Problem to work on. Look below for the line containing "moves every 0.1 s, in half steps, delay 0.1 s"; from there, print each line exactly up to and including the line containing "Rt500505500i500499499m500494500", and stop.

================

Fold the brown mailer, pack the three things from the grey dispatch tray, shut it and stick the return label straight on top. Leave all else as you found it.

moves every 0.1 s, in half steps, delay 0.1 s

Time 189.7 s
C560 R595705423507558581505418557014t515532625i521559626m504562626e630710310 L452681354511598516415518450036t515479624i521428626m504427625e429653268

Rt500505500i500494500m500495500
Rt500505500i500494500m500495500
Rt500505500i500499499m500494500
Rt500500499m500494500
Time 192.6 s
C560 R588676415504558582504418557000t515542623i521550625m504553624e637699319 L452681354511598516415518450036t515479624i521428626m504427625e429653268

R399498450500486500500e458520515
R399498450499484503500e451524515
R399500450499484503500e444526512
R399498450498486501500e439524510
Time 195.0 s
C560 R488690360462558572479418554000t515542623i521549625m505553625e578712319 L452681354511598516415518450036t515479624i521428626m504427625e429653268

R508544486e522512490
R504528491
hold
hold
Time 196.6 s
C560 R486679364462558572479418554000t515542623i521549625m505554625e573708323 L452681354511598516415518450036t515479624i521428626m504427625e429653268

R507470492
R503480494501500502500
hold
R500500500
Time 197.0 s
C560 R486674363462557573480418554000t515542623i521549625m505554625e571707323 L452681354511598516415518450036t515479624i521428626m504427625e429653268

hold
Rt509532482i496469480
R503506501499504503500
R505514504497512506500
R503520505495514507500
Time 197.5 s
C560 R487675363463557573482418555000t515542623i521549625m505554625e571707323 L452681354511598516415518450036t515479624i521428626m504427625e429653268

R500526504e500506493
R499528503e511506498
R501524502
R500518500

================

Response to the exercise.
moves every 0.1 s, in half steps, delay 0.1 s

Time 189.7 s
C560 R595705423507558581505418557014t515532625i521559626m504562626e630710310 L452681354511598516415518450036t515479624i521428626m504427625e429653268

Rt500505500i500494500m500495500
Rt500505500i500494500m500495500
Rt500505500i500499499m500494500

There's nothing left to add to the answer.